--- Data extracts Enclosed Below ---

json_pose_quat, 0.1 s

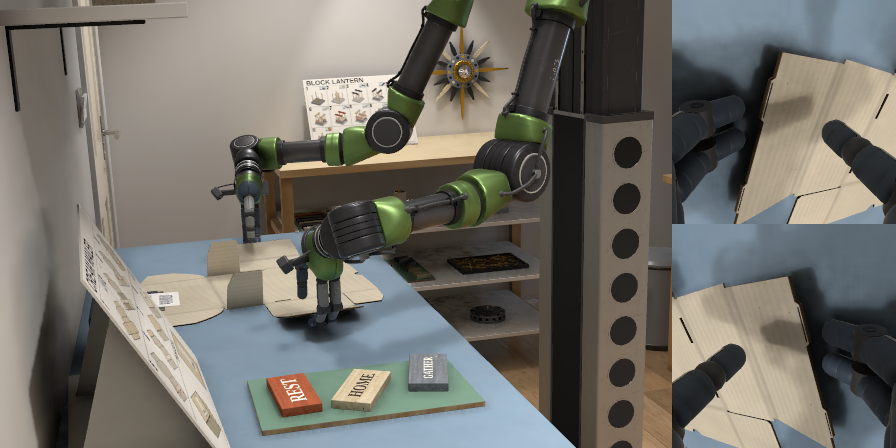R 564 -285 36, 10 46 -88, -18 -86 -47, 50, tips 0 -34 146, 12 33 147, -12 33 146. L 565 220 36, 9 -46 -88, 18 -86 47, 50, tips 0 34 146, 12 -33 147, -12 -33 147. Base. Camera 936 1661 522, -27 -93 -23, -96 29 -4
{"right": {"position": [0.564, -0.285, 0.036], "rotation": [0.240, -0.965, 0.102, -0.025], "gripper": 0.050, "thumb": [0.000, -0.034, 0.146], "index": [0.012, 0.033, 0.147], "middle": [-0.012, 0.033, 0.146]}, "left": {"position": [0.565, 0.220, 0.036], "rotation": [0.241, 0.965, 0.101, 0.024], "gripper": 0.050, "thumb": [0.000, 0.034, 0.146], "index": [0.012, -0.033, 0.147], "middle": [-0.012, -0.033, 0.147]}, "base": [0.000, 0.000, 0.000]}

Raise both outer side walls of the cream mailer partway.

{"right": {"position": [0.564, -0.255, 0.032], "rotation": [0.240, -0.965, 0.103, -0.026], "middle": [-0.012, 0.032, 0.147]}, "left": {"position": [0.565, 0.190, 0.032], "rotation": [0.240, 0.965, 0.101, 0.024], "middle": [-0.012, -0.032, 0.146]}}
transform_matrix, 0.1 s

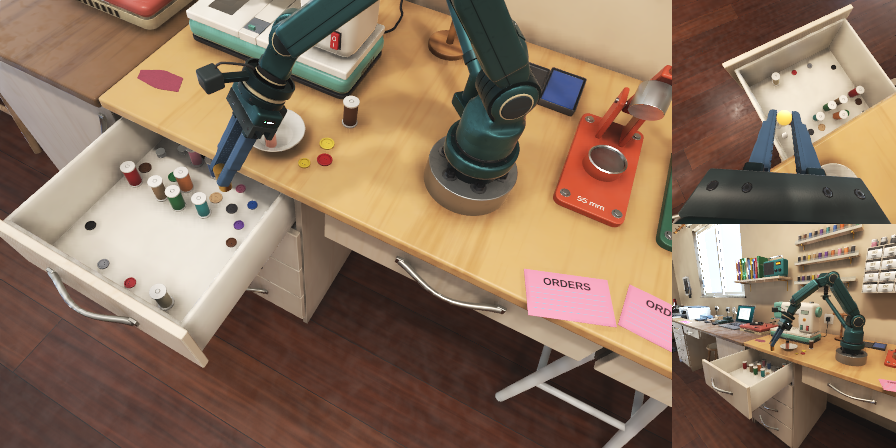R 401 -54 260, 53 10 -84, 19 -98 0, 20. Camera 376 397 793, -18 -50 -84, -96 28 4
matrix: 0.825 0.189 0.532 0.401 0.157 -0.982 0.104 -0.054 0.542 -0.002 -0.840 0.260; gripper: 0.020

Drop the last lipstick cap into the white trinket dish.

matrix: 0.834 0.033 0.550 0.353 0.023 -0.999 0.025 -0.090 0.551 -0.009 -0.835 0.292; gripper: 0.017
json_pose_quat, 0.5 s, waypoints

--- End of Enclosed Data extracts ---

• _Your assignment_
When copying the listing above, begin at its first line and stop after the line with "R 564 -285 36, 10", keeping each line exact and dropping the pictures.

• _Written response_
json_pose_quat, 0.1 s

R 564 -285 36, 10 46 -88, -18 -86 -47, 50, tips 0 -34 146, 12 33 147, -12 33 146. L 565 220 36, 9 -46 -88, 18 -86 47, 50, tips 0 34 146, 12 -33 147, -12 -33 147. Base. Camera 936 1661 522, -27 -93 -23, -96 29 -4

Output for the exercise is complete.